SteelyKid is spending a couple of days this week at "Nerf Camp" at the school where she does taekwondo. This basically consists of a bunch of hyped-up kids in a big room doing martial activities-- taekwondo class, board breaking, and "Nerf war" where they build an obstacle course and then shoot each other with dart guns. Which, of course, required the purchase of upgraded Nerf weaponry, as seen in the "featured image" above.
This thing fires darts at a fearsome speed-- they hit the ceiling with really loud "thwack" that was a huge hit with both kids. Of course, you know what's coming next, given that she has a new toy gun, and I have a camera with a high-speed video mode:
There are two short clips here of SteelyKid firing the gun in front of a wooden ruler for scale: one at 480 frames per second, the other at 1000 frames per second. Of course, the obvious thing to do with these is to crank them into Tracker Video and measure the speed of the darts. This turned out to be needlessly complicated because digital video formats are stupid and evil-- in fact, the main reason I pasted those clips together in the YouTube video above is that the raw video from the camera didn't behave properly in Tracker. After an inordinate amount of work, though, I got the following graph of the dart position as a function of time:
As you can see, each of these produces a very nice straight line (after a frame or two delay at the start of the analysis, to set the zero position). The field of view for the 1000fps setting is smaller than for the 480 fps setting, so that track stops sooner. But both sets of points agree very, very nicely with each other, which is great.

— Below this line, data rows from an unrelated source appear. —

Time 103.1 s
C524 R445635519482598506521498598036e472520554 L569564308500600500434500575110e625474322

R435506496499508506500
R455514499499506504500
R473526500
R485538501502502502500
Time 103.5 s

I can fit straight lines to both of these, and get the speed of the dart, which comes out to 22.1+/-0.3 m/s from the 480 fps data, and 20.9+/-0.2 m/s for the 1000 fps data. Those don't quite agree within the statistical error bars, but given that both images are pretty blurry, I would say they agree within the uncertainty imposed by my scaling. That's a speed of about 47mph, if you favor American units of measure, or "pretty damn fast for a toy dart gun" in any system of units. Fortunately, the darts are really light, so don't hurt all that much even if you put your hand six inches in front of the barrel and let SteelyKid fire a pair of darts into it. It doesn't feel good, mind, but it's not that bad...
One more quick item from this: the box proudly proclaims "Shoots up to 75 feet!" a claim that positively demands further investigation, because it doesn't specify some critical information. Specifically, it doesn't say anything about the angle of launch, or the direction of measurement, and the actual range of a projectile will depend critically on both of those.

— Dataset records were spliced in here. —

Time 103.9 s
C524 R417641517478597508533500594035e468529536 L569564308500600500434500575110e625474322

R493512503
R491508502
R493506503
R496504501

We can say something about whether this is a reasonable claim, though, using the measured velocity and basic intro-physics kinematics (in the form of the trajectory calculators at HyperPhysics, because I'm lazy). If you do the lazy-physicist thing, and ignore air resistance, a projectile with an initial speed of 21 m/s launched at 45 degrees for maximum range would travel about 45 meters, or almost 150 feet. Of course, ignoring air resistance is a terrible approximation for lightweight Nerf darts, so that range would be much shorter. Is half as much reasonable? I don't know, probably.

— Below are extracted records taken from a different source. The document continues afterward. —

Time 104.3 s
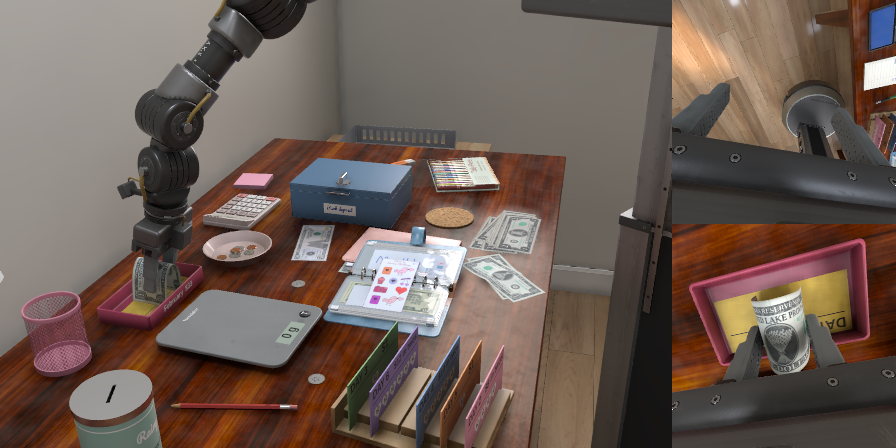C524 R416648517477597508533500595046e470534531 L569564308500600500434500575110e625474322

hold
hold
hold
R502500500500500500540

Interestingly, if you take that same launch speed, and direct it straight up, you find a predicted maximum height (ignoring air resistance) of about 22.5m, or just a hair under 75 feet. So, the real question here is, does the "Shoots up to 75 feet!" claim come from experimental tests to measure the maximum range of the real darts, or does it come from a lazy freshman-physics calculation for a vertical launch?
The only proper way to test this would be to go somewhere and make measurements of the true maximum range. As the outdoor temperature is currently in the negative Fahrenheit range, with a wind chill down low enough that you don't need to specify units, though, I think that will have to wait for spring...
My son went through a big nerf phase. He discovered a couple of things. The first is that nerf darts fit really well into PVC pipe and you could use air to make them go. He made blow dart nerf guns -- including ones that could shoot around corners. He also built one that used sublimated dry ice to power the shot. He got a dart to travel 207 feet.
It's clear: the gun shoots UP to 75 feet. It doesn't say how far it shoots down, or forward.
Can you get the spread of the projectile mass and figure out if that's contributing to the difference in velocity? I would expect the thing to be relatively constant here would be the kinetic energy.
Tom @3: Seconded.
Using a WAG of 100 g for the projectile mass, that's a kinetic energy of 20-25 J. Which would sting if it hit you in a sensitive spot. I, too, would expect little variation in the kinetic energy at launch.
Your WAG is wayyy off. Like, two orders of magnitude off-- I put 10 of the darts on the balance scale that SteelyKid got for Christmas, and they come in at about 10g. So, 1g per dart.
A baseball is about 140g. If this were firing 100g darts, it would do some serious damage to any kids playing with it.